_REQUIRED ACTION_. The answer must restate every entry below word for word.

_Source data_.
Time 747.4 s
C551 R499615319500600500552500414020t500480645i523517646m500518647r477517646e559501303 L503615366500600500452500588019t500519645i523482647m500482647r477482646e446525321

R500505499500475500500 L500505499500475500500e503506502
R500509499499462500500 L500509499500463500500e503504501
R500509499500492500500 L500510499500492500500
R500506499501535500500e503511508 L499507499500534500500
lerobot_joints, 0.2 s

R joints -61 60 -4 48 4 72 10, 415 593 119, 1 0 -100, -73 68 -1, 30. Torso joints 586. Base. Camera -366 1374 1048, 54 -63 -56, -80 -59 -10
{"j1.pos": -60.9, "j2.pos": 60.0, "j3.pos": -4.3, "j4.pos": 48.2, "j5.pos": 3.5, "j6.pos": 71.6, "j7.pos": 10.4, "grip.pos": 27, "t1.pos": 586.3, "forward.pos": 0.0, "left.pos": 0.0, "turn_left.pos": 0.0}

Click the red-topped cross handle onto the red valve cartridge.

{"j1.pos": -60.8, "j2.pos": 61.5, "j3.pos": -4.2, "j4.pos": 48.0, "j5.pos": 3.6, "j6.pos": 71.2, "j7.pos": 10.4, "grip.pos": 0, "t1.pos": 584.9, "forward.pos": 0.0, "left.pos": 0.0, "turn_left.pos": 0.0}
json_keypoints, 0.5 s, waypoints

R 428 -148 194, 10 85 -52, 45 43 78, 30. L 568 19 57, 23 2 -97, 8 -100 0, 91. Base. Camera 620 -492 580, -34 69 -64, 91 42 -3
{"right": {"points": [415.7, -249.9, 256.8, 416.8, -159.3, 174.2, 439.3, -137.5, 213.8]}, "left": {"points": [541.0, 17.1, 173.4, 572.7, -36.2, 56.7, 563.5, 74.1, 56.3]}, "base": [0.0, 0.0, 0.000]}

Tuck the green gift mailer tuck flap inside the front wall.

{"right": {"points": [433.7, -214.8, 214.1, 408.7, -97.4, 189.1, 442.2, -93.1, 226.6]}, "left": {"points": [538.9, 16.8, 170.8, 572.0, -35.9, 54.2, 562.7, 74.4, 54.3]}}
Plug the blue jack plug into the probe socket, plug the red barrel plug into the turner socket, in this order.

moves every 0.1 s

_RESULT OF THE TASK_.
Time 747.4 s
C551 R499615319500600500552500414020t500480645i523517646m500518647r477517646e559501303 L503615366500600500452500588019t500519645i523482647m500482647r477482646e446525321

R500505499500475500500 L500505499500475500500e503506502
R500509499499462500500 L500509499500463500500e503504501
R500509499500492500500 L500510499500492500500
R500506499501535500500e503511508 L499507499500534500500
lerobot_joints, 0.2 s

R joints -61 60 -4 48 4 72 10, 415 593 119, 1 0 -100, -73 68 -1, 30. Torso joints 586. Base. Camera -366 1374 1048, 54 -63 -56, -80 -59 -10
{"j1.pos": -60.9, "j2.pos": 60.0, "j3.pos": -4.3, "j4.pos": 48.2, "j5.pos": 3.5, "j6.pos": 71.6, "j7.pos": 10.4, "grip.pos": 27, "t1.pos": 586.3, "forward.pos": 0.0, "left.pos": 0.0, "turn_left.pos": 0.0}

Click the red-topped cross handle onto the red valve cartridge.

{"j1.pos": -60.8, "j2.pos": 61.5, "j3.pos": -4.2, "j4.pos": 48.0, "j5.pos": 3.6, "j6.pos": 71.2, "j7.pos": 10.4, "grip.pos": 0, "t1.pos": 584.9, "forward.pos": 0.0, "left.pos": 0.0, "turn_left.pos": 0.0}
json_keypoints, 0.5 s, waypoints

R 428 -148 194, 10 85 -52, 45 43 78, 30. L 568 19 57, 23 2 -97, 8 -100 0, 91. Base. Camera 620 -492 580, -34 69 -64, 91 42 -3
{"right": {"points": [415.7, -249.9, 256.8, 416.8, -159.3, 174.2, 439.3, -137.5, 213.8]}, "left": {"points": [541.0, 17.1, 173.4, 572.7, -36.2, 56.7, 563.5, 74.1, 56.3]}, "base": [0.0, 0.0, 0.000]}

Tuck the green gift mailer tuck flap inside the front wall.

{"right": {"points": [433.7, -214.8, 214.1, 408.7, -97.4, 189.1, 442.2, -93.1, 226.6]}, "left": {"points": [538.9, 16.8, 170.8, 572.0, -35.9, 54.2, 562.7, 74.4, 54.3]}}
Plug the blue jack plug into the probe socket, plug the red barrel plug into the turner socket, in this order.

moves every 0.1 s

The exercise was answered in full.